Background-Ethnic minorities account for 34% of critically ill COVID-19 patients despite constituting 14% of the UK population. Internationally, researchers have called for studies to understand deterioration risk factors to inform clinical risk tool development.
Methods-Multi-centre cohort study of hospitalised COVID-19 patients (n=3671) exploring determinants of health, including Index of Multiple Deprivation (IMD) sub-indices, as risk factors for presentation, deterioration and mortality by ethnicity. Receiver operator characteristics were plotted for CURB65 and ISARIC4C by ethnicity and area under the curve (AUC) calculated.

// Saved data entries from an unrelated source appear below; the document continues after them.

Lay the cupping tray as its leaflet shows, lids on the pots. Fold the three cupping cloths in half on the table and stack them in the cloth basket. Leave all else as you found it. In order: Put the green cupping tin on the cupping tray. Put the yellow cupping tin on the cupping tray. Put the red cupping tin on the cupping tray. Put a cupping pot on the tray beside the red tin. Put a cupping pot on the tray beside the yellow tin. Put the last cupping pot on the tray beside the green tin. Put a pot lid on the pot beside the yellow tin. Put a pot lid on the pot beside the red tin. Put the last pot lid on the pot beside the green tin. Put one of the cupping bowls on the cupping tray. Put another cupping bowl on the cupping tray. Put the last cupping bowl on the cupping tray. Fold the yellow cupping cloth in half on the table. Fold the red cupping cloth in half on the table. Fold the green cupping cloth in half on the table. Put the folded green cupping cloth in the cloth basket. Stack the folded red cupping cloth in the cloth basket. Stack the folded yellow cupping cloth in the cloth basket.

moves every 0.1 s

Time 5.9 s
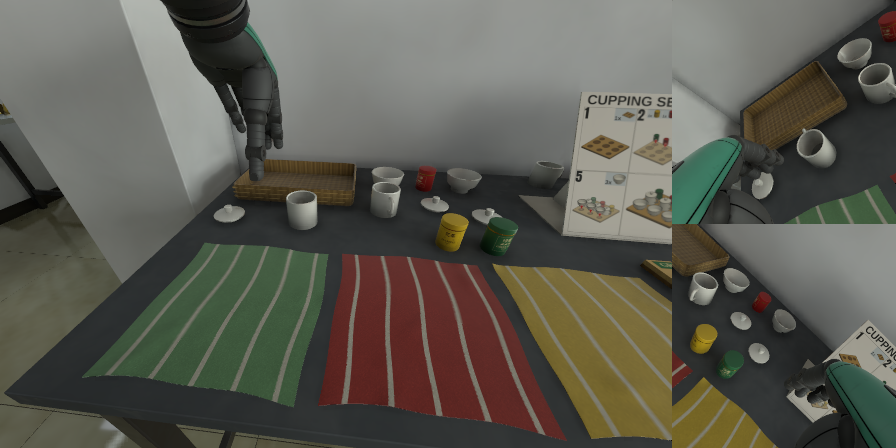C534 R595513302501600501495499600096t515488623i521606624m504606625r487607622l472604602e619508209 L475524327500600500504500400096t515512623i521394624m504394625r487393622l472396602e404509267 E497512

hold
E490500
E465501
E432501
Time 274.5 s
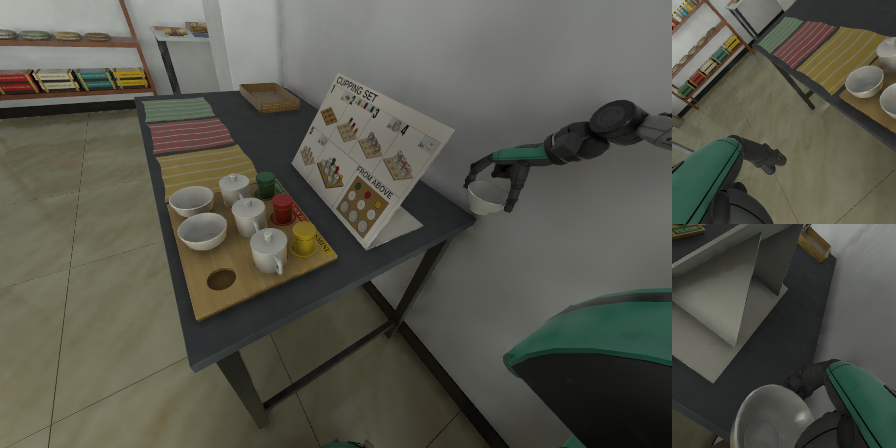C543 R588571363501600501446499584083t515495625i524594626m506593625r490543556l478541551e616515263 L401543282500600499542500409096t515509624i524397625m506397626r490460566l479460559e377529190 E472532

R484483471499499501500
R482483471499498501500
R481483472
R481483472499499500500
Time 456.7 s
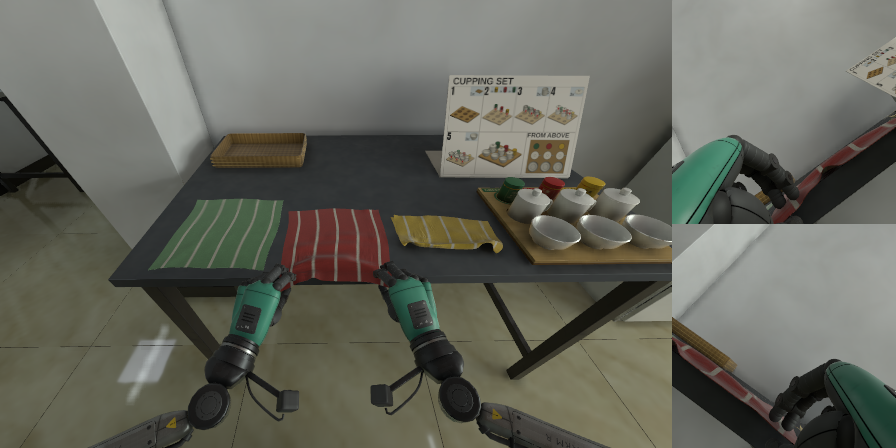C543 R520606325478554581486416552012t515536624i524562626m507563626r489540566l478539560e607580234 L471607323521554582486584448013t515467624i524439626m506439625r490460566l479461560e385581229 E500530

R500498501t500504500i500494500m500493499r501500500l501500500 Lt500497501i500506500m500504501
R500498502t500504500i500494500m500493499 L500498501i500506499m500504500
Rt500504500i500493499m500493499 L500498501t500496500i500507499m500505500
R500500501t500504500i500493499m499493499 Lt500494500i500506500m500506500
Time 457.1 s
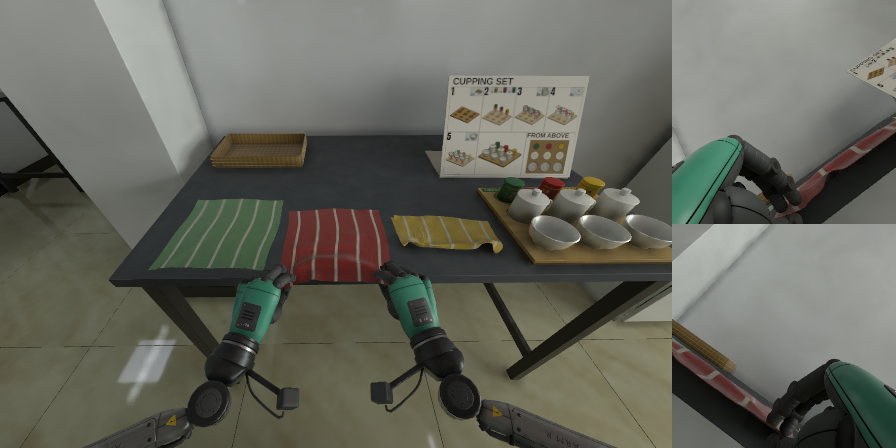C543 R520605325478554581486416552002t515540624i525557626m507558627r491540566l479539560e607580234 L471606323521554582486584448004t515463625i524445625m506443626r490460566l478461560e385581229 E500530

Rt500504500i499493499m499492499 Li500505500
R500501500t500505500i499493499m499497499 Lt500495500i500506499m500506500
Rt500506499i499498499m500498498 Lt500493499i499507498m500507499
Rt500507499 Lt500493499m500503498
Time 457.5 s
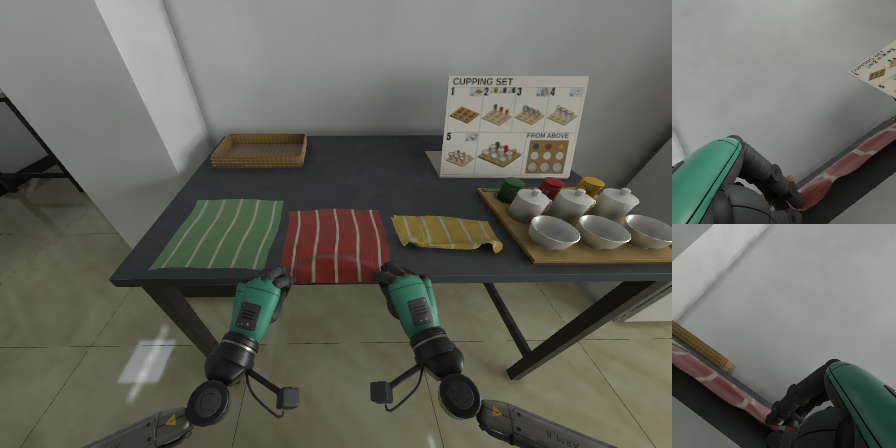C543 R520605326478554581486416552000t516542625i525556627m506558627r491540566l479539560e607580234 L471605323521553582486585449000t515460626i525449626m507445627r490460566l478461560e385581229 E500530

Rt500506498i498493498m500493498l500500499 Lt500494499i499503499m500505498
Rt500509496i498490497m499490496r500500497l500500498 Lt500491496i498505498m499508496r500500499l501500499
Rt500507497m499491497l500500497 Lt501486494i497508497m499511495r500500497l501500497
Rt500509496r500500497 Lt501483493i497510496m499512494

Results-Ethnic minorities were admitted with higher Charlson Comorbidity Scores than age, sex and deprivation matched controls and from the highest IMD sub-indices of at least one deprivation form: Indoor Living Environment(LE), Outdoor LE, Adult Skills and Wider Barriers to Housing and Services. Admission from the highest sub-indices of these deprivation forms was associated with multilobar pneumonia on presentation and ITU admission. AUC did not exceed 0.7 for CURB65 or ISARIC4C among any ethnicity except ISARIC4C among Indian patients 0.83 (0.73-0.93). Ethnic minorities presenting with pneumonia and low CURB65(0-1) had higher mortality than Caucasians (22.6% vs.9.4%; p<0.001); Africans were at highest risk (38.5%; p=0.006), followed by Caribbean (26.7%; p=0.008), Indian (23.1%; p=0.007) and Pakistani (21.2%; p=0.004).
Conclusions-Ethnic minorities exhibit higher multimorbidity despite younger age structures and disproportionate exposure to unscored risk factors: obesity and deprivation. Household overcrowding, air pollution, housing quality and adult skills deprivation are associated with multi-lobar pneumonia on presentation and ITU admission which are mortality risk factors. Risk tools need to reflect risks predominantly affecting ethnic minorities.